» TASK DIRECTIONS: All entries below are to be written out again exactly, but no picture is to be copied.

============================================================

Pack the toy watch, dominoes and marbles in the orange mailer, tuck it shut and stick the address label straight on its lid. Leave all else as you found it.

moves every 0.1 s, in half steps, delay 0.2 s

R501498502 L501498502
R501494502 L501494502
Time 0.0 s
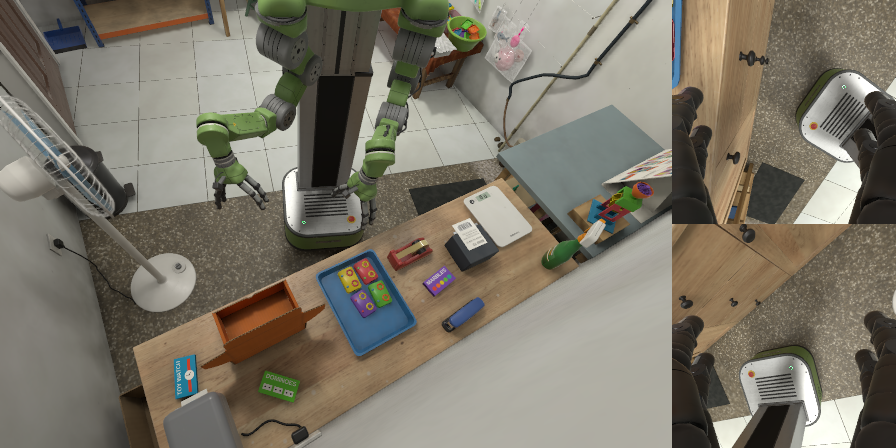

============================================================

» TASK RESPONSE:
Pack the toy watch, dominoes and marbles in the orange mailer, tuck it shut and stick the address label straight on its lid. Leave all else as you found it.

moves every 0.1 s, in half steps, delay 0.2 s

R501498502 L501498502
R501494502 L501494502
Time 0.0 s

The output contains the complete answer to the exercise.